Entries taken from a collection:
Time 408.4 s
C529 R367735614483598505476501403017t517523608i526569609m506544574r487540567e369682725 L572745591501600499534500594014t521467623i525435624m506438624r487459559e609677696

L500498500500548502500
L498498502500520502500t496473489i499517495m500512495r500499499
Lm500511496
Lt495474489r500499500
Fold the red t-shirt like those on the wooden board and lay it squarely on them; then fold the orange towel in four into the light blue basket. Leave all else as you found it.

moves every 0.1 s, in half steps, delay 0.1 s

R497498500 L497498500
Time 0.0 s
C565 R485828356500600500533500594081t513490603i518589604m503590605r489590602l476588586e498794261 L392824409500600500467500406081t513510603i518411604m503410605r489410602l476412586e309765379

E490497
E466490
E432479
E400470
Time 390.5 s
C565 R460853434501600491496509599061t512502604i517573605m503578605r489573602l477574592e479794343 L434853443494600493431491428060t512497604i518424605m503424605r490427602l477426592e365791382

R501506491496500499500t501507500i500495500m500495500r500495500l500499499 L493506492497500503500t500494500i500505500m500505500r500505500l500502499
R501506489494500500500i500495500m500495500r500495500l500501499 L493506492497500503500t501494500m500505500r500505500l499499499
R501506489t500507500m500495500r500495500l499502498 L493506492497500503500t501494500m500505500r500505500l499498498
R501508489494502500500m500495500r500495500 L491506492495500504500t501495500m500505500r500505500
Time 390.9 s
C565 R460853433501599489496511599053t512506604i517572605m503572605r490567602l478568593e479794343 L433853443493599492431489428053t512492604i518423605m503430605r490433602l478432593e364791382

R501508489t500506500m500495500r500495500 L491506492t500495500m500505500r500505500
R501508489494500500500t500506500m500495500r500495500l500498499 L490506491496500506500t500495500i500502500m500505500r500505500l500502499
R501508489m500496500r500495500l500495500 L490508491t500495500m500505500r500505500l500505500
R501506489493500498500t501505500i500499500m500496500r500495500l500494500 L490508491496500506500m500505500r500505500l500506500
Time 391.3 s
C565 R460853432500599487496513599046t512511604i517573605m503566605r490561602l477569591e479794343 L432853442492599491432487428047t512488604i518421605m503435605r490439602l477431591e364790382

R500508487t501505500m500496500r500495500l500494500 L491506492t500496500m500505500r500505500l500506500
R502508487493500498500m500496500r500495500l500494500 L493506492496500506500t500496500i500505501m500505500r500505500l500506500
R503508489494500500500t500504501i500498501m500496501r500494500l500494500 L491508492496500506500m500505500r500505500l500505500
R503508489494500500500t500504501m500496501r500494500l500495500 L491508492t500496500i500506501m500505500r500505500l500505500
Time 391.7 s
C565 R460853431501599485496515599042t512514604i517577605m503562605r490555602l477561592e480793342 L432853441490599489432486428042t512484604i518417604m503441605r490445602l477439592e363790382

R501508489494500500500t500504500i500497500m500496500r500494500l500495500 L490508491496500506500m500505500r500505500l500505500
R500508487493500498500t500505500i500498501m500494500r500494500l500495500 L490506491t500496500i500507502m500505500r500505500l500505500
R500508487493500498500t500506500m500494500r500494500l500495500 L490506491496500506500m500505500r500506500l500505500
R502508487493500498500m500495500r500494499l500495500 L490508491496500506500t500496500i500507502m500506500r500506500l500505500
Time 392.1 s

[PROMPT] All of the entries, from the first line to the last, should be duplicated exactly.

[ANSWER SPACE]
Time 408.4 s
C529 R367735614483598505476501403017t517523608i526569609m506544574r487540567e369682725 L572745591501600499534500594014t521467623i525435624m506438624r487459559e609677696

L500498500500548502500
L498498502500520502500t496473489i499517495m500512495r500499499
Lm500511496
Lt495474489r500499500
Fold the red t-shirt like those on the wooden board and lay it squarely on them; then fold the orange towel in four into the light blue basket. Leave all else as you found it.

moves every 0.1 s, in half steps, delay 0.1 s

R497498500 L497498500
Time 0.0 s
C565 R485828356500600500533500594081t513490603i518589604m503590605r489590602l476588586e498794261 L392824409500600500467500406081t513510603i518411604m503410605r489410602l476412586e309765379

E490497
E466490
E432479
E400470
Time 390.5 s
C565 R460853434501600491496509599061t512502604i517573605m503578605r489573602l477574592e479794343 L434853443494600493431491428060t512497604i518424605m503424605r490427602l477426592e365791382

R501506491496500499500t501507500i500495500m500495500r500495500l500499499 L493506492497500503500t500494500i500505500m500505500r500505500l500502499
R501506489494500500500i500495500m500495500r500495500l500501499 L493506492497500503500t501494500m500505500r500505500l499499499
R501506489t500507500m500495500r500495500l499502498 L493506492497500503500t501494500m500505500r500505500l499498498
R501508489494502500500m500495500r500495500 L491506492495500504500t501495500m500505500r500505500
Time 390.9 s
C565 R460853433501599489496511599053t512506604i517572605m503572605r490567602l478568593e479794343 L433853443493599492431489428053t512492604i518423605m503430605r490433602l478432593e364791382

R501508489t500506500m500495500r500495500 L491506492t500495500m500505500r500505500
R501508489494500500500t500506500m500495500r500495500l500498499 L490506491496500506500t500495500i500502500m500505500r500505500l500502499
R501508489m500496500r500495500l500495500 L490508491t500495500m500505500r500505500l500505500
R501506489493500498500t501505500i500499500m500496500r500495500l500494500 L490508491496500506500m500505500r500505500l500506500
Time 391.3 s
C565 R460853432500599487496513599046t512511604i517573605m503566605r490561602l477569591e479794343 L432853442492599491432487428047t512488604i518421605m503435605r490439602l477431591e364790382

R500508487t501505500m500496500r500495500l500494500 L491506492t500496500m500505500r500505500l500506500
R502508487493500498500m500496500r500495500l500494500 L493506492496500506500t500496500i500505501m500505500r500505500l500506500
R503508489494500500500t500504501i500498501m500496501r500494500l500494500 L491508492496500506500m500505500r500505500l500505500
R503508489494500500500t500504501m500496501r500494500l500495500 L491508492t500496500i500506501m500505500r500505500l500505500
Time 391.7 s
C565 R460853431501599485496515599042t512514604i517577605m503562605r490555602l477561592e480793342 L432853441490599489432486428042t512484604i518417604m503441605r490445602l477439592e363790382

R501508489494500500500t500504500i500497500m500496500r500494500l500495500 L490508491496500506500m500505500r500505500l500505500
R500508487493500498500t500505500i500498501m500494500r500494500l500495500 L490506491t500496500i500507502m500505500r500505500l500505500
R500508487493500498500t500506500m500494500r500494500l500495500 L490506491496500506500m500505500r500506500l500505500
R502508487493500498500m500495500r500494499l500495500 L490508491496500506500t500496500i500507502m500506500r500506500l500505500
Time 392.1 s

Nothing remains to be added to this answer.